Aseguran control riguroso de Bárcenas en la cárcel

El exministro del Interior Jorge Fernández Díaz (i) durante el primer día del juicio de la Operación Kitchen, en la Audiencia Nacional, a 6 de abril de 2026, en San Fernando de Henares, Madrid (España).
El exministro del Interior Jorge Fernández Díaz (i) durante el primer día del juicio de la Operación Kitchen, en la Audiencia Nacional, a 6 de abril de 2026, en San Fernando de Henares, Madrid (España).
  1. Operación Kitchen y vigilancia a Bárcenas

Operación Kitchen y vigilancia a Bárcenas

La investigación policial sobre la denominada 'Operación Kitchen' ha revelado detalles cruciales sobre los métodos empleados para vigilar al extesorero del PP Luis Bárcenas durante su estancia en prisión. Según declaró el responsable de la investigación ante la Audiencia Nacional, el Ministerio del Interior durante el gobierno de Mariano Rajoy llevó a cabo un seguimiento exhaustivo de Bárcenas, a pesar de que no fue catalogado como preso de especial vigilancia.

Este operativo, que se considera un presunto esquema parapolicial diseñado para sustraer información sensible del extesorero, fue llevado adelante de forma oculta, sin registros en la base de datos oficial de investigaciones ni inclusión en las plataformas de inteligencia policial. Entre los acusados destacan figuras como Jorge Fernández Díaz, Francisco Martínez, José Manuel Villarejo y Eugenio Pino.

El inspector encargado de la investigación explicó que Villarejo mantenía comunicación constante con Eugenio Pino y, sobre todo, con Francisco Martínez, a quien se refería con los alias "Chisco" o "Número dos". La relación entre Sergio Ríos, chófer de Bárcenas, y Villarejo también quedó constatada en conversaciones donde Ríos informaba que Bárcenas estaba muy incómodo debido al intenso control.

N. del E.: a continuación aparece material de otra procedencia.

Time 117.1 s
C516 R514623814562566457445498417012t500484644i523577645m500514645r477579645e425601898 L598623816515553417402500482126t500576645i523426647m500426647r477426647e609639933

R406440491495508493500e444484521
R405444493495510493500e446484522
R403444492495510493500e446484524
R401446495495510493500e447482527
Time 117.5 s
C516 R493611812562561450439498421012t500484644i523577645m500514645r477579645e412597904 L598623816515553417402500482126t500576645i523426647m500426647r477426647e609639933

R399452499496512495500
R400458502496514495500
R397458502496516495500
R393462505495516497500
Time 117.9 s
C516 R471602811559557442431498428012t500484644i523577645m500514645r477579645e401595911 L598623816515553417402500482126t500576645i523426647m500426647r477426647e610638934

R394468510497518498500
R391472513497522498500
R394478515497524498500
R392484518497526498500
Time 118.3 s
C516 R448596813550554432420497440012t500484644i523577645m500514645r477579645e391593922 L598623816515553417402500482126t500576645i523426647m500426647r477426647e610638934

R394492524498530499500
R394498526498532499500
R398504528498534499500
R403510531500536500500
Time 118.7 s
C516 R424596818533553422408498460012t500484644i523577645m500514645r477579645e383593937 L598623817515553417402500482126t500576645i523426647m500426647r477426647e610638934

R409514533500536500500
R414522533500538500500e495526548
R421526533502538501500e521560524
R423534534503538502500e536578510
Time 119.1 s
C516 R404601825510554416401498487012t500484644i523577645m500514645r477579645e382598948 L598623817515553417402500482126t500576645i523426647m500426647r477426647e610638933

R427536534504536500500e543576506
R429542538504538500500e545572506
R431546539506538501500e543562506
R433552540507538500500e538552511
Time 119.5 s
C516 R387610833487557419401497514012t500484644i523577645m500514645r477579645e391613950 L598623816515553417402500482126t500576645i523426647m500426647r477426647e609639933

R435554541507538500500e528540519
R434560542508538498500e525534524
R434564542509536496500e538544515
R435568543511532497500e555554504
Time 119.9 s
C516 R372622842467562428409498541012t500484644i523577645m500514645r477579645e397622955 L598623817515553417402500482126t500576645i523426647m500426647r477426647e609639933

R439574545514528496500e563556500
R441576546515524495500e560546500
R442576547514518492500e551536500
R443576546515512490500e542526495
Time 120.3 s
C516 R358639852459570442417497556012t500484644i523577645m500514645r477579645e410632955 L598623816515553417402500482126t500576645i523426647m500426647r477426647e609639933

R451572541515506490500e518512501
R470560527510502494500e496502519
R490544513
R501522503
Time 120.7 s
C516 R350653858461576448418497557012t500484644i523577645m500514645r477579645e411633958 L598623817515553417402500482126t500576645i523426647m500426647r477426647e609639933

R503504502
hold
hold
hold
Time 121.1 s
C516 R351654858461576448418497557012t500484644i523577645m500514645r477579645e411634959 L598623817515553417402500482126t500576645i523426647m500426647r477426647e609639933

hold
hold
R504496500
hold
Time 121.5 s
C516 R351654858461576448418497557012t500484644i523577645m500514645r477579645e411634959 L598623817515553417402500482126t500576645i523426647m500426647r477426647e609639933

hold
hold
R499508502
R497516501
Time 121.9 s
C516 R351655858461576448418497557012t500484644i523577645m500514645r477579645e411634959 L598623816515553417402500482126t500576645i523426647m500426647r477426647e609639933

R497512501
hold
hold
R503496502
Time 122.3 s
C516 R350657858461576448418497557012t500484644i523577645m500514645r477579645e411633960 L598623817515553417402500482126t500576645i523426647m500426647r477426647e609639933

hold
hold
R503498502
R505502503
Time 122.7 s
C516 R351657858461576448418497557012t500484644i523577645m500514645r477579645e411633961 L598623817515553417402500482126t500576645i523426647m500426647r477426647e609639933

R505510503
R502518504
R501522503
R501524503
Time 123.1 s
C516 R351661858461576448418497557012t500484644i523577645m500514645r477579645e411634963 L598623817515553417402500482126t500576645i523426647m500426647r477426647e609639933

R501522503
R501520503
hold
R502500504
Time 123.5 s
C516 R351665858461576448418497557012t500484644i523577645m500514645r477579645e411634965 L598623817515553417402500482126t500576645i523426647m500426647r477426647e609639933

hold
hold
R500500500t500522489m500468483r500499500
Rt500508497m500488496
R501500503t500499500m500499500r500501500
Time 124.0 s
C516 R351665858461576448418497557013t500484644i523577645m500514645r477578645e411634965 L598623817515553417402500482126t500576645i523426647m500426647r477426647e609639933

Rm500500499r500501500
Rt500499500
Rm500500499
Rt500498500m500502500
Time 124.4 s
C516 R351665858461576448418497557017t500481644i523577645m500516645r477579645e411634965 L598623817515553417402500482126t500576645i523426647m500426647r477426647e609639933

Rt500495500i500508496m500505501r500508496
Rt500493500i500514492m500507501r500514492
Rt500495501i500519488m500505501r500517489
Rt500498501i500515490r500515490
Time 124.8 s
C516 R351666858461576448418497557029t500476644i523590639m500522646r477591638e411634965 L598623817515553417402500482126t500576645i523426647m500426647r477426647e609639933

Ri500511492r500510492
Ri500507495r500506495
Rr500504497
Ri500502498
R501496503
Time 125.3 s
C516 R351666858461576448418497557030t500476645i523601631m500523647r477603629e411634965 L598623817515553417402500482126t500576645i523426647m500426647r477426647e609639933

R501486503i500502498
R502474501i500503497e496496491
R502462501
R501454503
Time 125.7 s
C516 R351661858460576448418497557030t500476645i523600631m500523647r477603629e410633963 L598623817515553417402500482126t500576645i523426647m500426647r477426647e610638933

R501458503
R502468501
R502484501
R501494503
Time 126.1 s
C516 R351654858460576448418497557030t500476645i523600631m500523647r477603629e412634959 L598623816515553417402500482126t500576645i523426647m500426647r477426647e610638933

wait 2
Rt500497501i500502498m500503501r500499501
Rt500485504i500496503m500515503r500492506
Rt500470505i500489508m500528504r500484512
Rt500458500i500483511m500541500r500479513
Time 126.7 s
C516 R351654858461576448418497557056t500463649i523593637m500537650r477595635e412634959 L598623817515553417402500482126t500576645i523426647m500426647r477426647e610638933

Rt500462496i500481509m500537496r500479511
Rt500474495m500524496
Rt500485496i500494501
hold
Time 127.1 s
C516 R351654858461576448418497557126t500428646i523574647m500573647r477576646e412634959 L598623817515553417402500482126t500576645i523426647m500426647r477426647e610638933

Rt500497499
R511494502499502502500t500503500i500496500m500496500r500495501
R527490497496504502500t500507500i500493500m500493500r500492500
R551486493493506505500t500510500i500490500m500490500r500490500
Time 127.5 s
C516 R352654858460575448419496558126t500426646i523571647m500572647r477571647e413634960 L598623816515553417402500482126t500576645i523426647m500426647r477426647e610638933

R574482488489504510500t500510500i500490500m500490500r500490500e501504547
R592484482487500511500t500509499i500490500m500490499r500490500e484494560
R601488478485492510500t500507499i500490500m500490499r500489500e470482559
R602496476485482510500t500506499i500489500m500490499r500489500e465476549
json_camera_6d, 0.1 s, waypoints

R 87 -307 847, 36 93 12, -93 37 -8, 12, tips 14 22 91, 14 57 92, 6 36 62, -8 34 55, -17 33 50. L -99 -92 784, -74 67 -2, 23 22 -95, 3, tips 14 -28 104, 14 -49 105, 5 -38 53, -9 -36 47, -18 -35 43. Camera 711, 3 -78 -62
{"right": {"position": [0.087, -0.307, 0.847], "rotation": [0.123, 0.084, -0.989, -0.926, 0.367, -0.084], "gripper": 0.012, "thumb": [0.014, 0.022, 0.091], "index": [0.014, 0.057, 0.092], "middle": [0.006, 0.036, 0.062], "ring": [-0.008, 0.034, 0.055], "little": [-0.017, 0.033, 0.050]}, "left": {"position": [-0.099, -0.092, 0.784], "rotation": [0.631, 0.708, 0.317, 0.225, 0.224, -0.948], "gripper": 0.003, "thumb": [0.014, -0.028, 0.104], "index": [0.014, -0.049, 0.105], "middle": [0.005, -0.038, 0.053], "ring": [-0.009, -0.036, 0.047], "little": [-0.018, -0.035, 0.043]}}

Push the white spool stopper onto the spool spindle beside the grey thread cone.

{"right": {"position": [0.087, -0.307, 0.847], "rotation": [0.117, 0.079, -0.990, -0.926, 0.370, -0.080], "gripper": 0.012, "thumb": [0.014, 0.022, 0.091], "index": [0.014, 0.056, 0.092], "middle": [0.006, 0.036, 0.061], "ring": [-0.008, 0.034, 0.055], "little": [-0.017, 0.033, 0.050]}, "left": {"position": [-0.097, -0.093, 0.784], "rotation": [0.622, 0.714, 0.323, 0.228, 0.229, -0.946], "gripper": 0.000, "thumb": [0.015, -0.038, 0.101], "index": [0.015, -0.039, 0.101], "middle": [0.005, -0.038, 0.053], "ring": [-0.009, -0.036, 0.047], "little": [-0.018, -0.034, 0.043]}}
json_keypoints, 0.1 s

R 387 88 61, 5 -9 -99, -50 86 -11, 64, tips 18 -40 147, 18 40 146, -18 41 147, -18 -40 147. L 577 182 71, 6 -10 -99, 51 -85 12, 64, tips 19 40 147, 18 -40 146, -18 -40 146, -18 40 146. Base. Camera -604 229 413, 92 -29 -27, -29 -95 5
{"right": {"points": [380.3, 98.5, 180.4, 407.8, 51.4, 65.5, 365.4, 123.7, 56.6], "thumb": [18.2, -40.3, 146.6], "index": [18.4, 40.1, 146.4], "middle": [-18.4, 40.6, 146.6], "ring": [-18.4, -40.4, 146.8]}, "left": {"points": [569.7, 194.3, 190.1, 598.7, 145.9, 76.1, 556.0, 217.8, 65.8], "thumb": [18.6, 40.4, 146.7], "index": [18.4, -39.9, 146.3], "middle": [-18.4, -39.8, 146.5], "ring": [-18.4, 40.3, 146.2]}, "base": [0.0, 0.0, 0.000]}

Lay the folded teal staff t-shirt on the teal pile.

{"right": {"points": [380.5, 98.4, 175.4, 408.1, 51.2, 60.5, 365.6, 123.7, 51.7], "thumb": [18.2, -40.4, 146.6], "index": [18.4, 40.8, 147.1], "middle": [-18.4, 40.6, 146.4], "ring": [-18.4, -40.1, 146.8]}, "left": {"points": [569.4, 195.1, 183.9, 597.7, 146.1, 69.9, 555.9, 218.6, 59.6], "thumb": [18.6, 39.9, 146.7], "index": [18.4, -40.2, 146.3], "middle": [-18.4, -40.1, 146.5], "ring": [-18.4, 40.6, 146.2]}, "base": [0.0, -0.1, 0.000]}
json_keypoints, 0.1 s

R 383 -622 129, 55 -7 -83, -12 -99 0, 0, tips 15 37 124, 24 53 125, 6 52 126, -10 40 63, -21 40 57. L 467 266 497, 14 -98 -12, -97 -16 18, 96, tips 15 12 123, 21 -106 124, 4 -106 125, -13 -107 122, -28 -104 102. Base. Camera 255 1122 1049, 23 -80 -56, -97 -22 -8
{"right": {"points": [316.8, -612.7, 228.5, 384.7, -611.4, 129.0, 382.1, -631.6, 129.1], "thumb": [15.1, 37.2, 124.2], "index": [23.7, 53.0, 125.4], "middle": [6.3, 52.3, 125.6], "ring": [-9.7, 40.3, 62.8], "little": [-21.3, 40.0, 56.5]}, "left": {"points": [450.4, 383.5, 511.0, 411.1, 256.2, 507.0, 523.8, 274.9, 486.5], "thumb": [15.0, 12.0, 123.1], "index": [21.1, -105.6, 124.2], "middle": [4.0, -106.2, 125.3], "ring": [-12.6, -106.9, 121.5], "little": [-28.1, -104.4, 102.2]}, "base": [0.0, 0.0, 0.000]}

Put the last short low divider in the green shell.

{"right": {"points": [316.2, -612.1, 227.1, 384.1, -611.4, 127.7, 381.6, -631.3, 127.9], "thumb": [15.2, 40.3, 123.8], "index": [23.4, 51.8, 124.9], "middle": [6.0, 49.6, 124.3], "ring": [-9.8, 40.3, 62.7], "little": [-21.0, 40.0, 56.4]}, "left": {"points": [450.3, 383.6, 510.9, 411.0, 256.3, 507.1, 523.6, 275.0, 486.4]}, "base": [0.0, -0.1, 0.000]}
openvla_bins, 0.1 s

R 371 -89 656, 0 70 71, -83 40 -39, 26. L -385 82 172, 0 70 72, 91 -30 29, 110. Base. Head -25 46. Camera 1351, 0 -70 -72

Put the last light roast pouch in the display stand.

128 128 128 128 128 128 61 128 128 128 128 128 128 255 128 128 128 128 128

Este control se reflejaba incluso en el conocimiento de un encargo especial realizado por Bárcenas a un preso durante un permiso penitenciario. Se trata de la petición de localizar y eliminar audios que contenían conversaciones comprometedoras con Mariano Rajoy y Javier Arenas, por las cuales Bárcenas habría pagado una cantidad indeterminada de dinero.

En marzo de 2014, funcionarios penitenciarios hallaron un papel que ordenaba “destruir todos los audios de M.R cuando yo te dé la orden”, escrito presuntamente por Bárcenas. La esposa del extesorero también estuvo involucrada, al entregarle dinero al chófer para que este se lo entregara a un tercero encargado de la operación. Los detalles de este encargo aparecen registrados en los diarios de Villarejo con gran precisión.

El preso que debía cumplir la orden fue detenido durante ese mismo permiso debido a una requisitoria judicial activa, según confirmó la investigación.

Respecto a las vigilancias realizadas, Bárcenas y su esposa fueron objeto de un seguimiento intenso por parte de la Unidad Central de Apoyo Operativo (UCAO) en 2013 y principios de 2014, bajo la dirección del comisario Enrique García Castaño. Estas vigilancias se describieron como rutinarias y contaron con la participación de numerosos agentes, concentrándose en gran parte en un estudio de Bárcenas en Madrid.

Una particularidad del caso fue la participación inesperada de agentes de Asuntos Internos, identificados gracias a la matrícula de un vehículo que el inspector reconoció a partir de una investigación previa. Tras analizar las evidencias, se descubrió que una funcionaria estuvo realizando gestiones puntuales en el área vigilada y coincidió en varias ocasiones con otros agentes que cumplían la misma función, lo que confirma la intensidad de las labores de espionaje.